When comparing the best new model, ARIMA (1,1,1), with the previous model, ARIMA (1,1,0), I found that the previous model performs better, as its corrected AICc value of 657.1 is lower than the corrected AICc value of 659.4135 for the ARIMA (1,1,1) model.
Check residual diagnostics of ARIMA(1,1,0):
fit_us_gdp |> gg_tsresiduals()
The autocorrelations are all within the threshold limits in the ACF plot, indicating that the residuals are behaving like a white noise.
fit_us_gdp|>forecast(h=10)|>autoplot(us_gdp)
The forecasted line is trending upward, reflecting alignment with the overall trend of the time series. Therefore, the forecasts seem reasonable here.
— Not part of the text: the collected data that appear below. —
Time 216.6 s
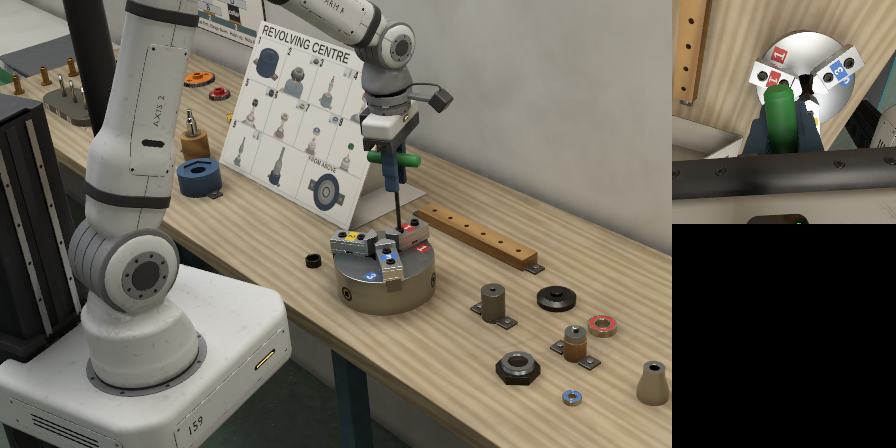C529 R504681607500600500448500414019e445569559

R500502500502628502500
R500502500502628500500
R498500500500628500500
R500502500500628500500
fit_ets_model <- us_gdp |> model(ETS(GDP))
report(fit_ets_model)
## Series: GDP
## Model: ETS(M,A,N)
## Smoothing parameters:
## alpha = 0.9990876
## beta = 0.5011949
##
## Initial states:
## l[0] b[0]
## 448093333334 64917355687
##
## sigma^2: 7e-04
##
## AIC AICc BIC
## 3190.787 3191.941 3201.089
fit_ets_model |> forecast(h=10) |> autoplot(us_gdp)
The forecasted line produced by the ETS model seems less steep than the one produced by the ARIMA (1,1,0) model, indicating that it missed the steepness of the overall trend to some extent. Moreover, the prediction intervals for the ETS model are wider than those of the ARIMA (1,1,0) model. Additionally, the corrected AICc value of 3191.941 for the ETS model is much higher, making it perform worse compared to the ARIMA (1,1,0) model.